Animals & Evolution: Field Museum Specimens Reveal Rapid Changes In Modern-Day Creatures (VIDEO)

WATCH: Creatures Are Changing Before Our Eyes

Living things adapt and evolve -- all the time. In fact, the animals we see scurrying around in our backyards are much different than they were many years ago.

But what are some shocking changes we can pinpoint? Examples, and even some mysteries, are hidden in robust collections of preserved creatures from years past to the present, like the library at The Field Museum in Chicago.

"We're the libraries of the material that will allow you to test various hypotheses about how life has changed overtime, or how it might change going forward," Bill Stanley, the museum's mammals collection manager, told The Huffington Post.

From dolphins to deer mice, he pulled back the collection's curtains to reveal how modern-day species are changing over time. Watch the video above and/or click the link below for a full transcript. Plus, leave your thoughts in the comments section. Come on, talk nerdy to me!

CLICK HERE FOR FULL TRANSCRIPT

JACQUELINE HOWARD: Hey everyone, Jacqueline Howard here. We live in an evolving world. People, places, and things are constantly changing. That's evident at The Field Museum in Chicago, where more than 24 million specimens and objects are housed for research -- googly-eyed bats in jars, freaky frozen furry creatures, scary skeletons ravaged by flesh-eating beetles. Yeah, it’s ghoulish, but it’s also science. Each specimen can show us examples of evolution -- and is studied by scientists to pinpoint specific changes in a species’ morphology, that is its shape and form. These changes aren’t just seen in the past, but the present, and may shed light on the future. But how? And why? Well, I’m here at The Field Museum to find out. I’m going to meet with mammals collection manager Bill Stanley, and this could get wild.

BILL STANLEY: People often ask well, what are some very extreme changes that we can see in mammals that we’re familiar with? And my favorite is the dolphin. Cetaceans reinvaded the sea after being upon land as land mammals for long periods of time and as they got further, and further out to sea, they lost the need for their back legs and we can see this in the fossil record. When you lose the back legs, you lose the need for the pelvis. These bones here are free floating in the back-third of the animal and are the remnants of the pelvis.

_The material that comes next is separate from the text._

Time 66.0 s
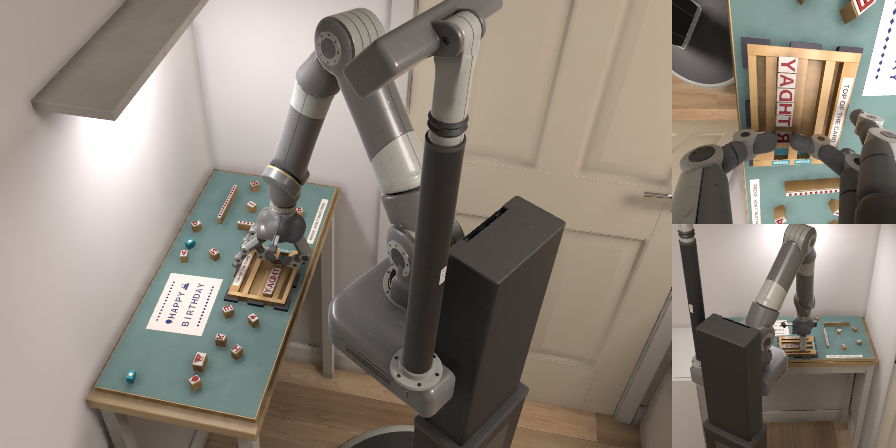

JH: That’s an extreme example of gradual change. And if you take a close look at deer mice -- they’ll show you change in action. Recent studies have suggested changes in the little rodent’s skull size, and even one population’s coat color. But Bill said there’s also something called punctuated equilibrium. That's when evolutionary change seems to have taken place in a very short period of time -- there may be no intermediate forms of the species, so that sometimes eerily leaves no timeline. Case in point? The hero shrew.

BS: There is one shrew that is from the standpoint of the vertebral column, the most bizarre mammal in the world. With this animal, given that there are no transition forms -- there is nothing in between this vertebral column morphology and the morphology of all other shrews or all other mammals -- this has been suggested to be an example of punctuated equilibrium, where everything was constantly the same shape roughly speaking until a very marked change in the morphology of the vertebral column in a very short time frame.

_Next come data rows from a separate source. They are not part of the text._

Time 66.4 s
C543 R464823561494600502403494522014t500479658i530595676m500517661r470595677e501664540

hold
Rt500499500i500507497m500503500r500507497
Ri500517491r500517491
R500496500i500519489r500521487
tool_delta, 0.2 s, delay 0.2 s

JH: The vertebral column is similar in all mammals. See that? It’s the lumbar region of a typical cat, and most mammalian spines look like that. Mine, yours, even your dog’s. But here’s a change in the spine of a shrew that, as Bill called it, is bizarre.

BS: This is the hero shrew, and unlike you or I or the cat, there are 15 to 20 processes on the sides of these vertebrae and they interlock. And the muscles that are associated with this, and this fortified lower region of the backbone, give this animal incredible strength. Now here’s the mindblowing part, we don’t know why.

JH: Behind these doors is the wild, and sometimes downright creepy way scientists learn more about change in species to answer that question: Why? Scientists stash and study dead animals, once they've died, spanning over centuries, to pinpoint changes in morphology. The animals are frozen and dissected before researchers then preserve their skins, skeletons, and...

BS: The other way that we often preserve animals is to pickle them. By that I mean the animal is injected with formalin and then switch to ethanol, so this is a hammerhead bat that is sitting in a jar of 70 percent ethanol.

JH: Eek! But, let’s keep it one hundred. What’s the point of all this?

BS: These animals are very much a part of the fabric of our lives. They may be eating seeds that are important for plants that we like. They may be pollinating trees that are vital for getting medicines from. They may be food for raptors that we like to watch. They may be carrying ticks that carry certain diseases. If we can predict how these animals are going to change, then we can predict what’s going to happen with all these other things that these animals are so integral to.

JH: I told you things could get wild. But seriously, how cool is it that animals we see everyday are constantly changing? Let me know what you think. You know the drill, talk nerdy to me!